Energy veto bait

July 2, 2007
The US Congress has acted out many of its demagogic whims on energy. A few more are in prospect.

The US Congress has acted out many of its demagogic whims on energy. A few more are in prospect. Veto season looms.

With energy bills already passed, the House and Senate clearly want more to punish an unpopular industry than to act constructively on energy. To oil and gas companies, the proposals would be damaging if enacted but not ruinous. To the consumers and taxpayers who would pay for the blunders, harm would be far worse.

Only in a perversely political context can this bundle of historically discredited ideas make any kind of sense. Maybe congressional Democrats intend to send President George W. Bush a bill they know he’ll veto so they can scorn him as a friend of Big Oil. What a way to govern.

Bush isn’t running for anything. Even though it’s the start of what promises to be a vitriolic presidential campaign, he should do what’s right for the country instead of what he thinks might help his political party, a large part of which is fleeing him anyway. He has nothing politically to lose. His country has much to lose if he doesn’t defend it against the worst products of antioil populism.

By approving energy legislation in present form, Congress would be ignoring lessons of the past and discouraging oil and gas investment in a country that craves new supply. Each of the following measures, passed in some form by one or both houses of Congress, represents a reason for Bush to veto whatever mess reaches the White House:

• Making “price-gouging” in supply emergencies a crime. This would be a law against behavior Congress can’t define, enforcement of which would amount to imposition of price controls. Results would be diminished investment in new supply and constrained sales in emergencies, just what consumers don’t need.
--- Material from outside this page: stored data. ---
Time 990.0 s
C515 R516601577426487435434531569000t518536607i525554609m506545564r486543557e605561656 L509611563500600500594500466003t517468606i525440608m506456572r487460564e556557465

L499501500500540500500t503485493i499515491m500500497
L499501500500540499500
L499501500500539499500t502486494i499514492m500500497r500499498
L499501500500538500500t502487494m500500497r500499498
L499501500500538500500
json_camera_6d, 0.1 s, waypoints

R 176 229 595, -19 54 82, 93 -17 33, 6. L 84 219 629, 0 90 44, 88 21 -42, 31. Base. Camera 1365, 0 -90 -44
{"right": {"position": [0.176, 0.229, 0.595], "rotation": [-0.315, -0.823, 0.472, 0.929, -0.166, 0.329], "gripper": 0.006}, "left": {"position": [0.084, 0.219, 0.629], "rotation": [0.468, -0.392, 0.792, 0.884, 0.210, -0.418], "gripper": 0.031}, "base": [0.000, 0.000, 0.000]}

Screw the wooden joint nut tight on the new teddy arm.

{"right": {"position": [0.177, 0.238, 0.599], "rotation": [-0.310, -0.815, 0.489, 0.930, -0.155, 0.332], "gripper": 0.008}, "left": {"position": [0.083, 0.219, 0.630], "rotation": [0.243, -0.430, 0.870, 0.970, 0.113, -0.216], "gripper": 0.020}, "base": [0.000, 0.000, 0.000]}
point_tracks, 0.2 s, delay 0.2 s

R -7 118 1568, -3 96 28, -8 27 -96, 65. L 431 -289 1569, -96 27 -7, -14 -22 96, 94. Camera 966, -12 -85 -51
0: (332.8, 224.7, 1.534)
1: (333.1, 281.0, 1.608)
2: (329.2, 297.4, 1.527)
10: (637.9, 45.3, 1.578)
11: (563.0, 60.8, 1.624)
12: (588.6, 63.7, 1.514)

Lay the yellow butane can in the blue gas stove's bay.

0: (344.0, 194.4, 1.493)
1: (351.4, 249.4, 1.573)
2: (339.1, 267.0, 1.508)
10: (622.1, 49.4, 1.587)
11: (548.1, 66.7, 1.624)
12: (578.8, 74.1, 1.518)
• Extending antitrust enforcement to the Organization of Petroleum Exporting Countries. Like the price-gouging initiative, this measure would restrict sales and discourage development of future supply, but the effects would appear outside the US. Inside the US, consequences would be the same: lower supply and higher price.

• Asking the government to determine how much and what kinds of energy people use. Government shapes the energy market at best by guessing and at worst by dispensing political favors. Energy consumers and economies always suffer when governments tinker with markets.

• Raising taxes on the oil and gas industry. Tax hikes reduce capital available for investment in supply. They also improve the relative allure of opportunities elsewhere. A legislature serious about its expressed concern over foreign oil would seek ways to cut taxes on domestic production and refining, however unpopular such a move would be while gasoline prices are high.

• Rescinding contracts and incentives. A political regime that erodes long-term project economics with short-term fiscal changes frightens capital. It’s understandable that lawmakers want to change deepwater leases containing royalty incentives to insert price thresholds omitted in 1998 and 1999. But the leases are contracts, and producers entered them in good faith. To hold participation in future lease sales hostage to renegotiation of the troublesome leases reflects bad faith by the government. So do efforts to eliminate production incentives enacted in the Energy Policy Act of 2005 (EPACT) after less than 2 years. Political stability is an advantage in competition for exploration and production capital. The US can’t afford to squander it.

• Increasing the ethanol mandate. That the EPACT ethanol mandate was a mistake becomes clearer with time to everyone except the grain growers and distillers getting rich from it. Expanding the mandate would aggravate problems rapidly becoming manifest in the prices of food and fuel.

On ethanol, of course, Congress is mainly following the president, who in his state-of-the-union speech urged a quintupling of the mandate and won’t see a comparable initiative as objectionable. But Congress seems determined to send Bush energy legislation with plenty of other reasons for him to exercise the veto. To the great fortune of energy consumers and taxpayers, one reason is all that’s necessary.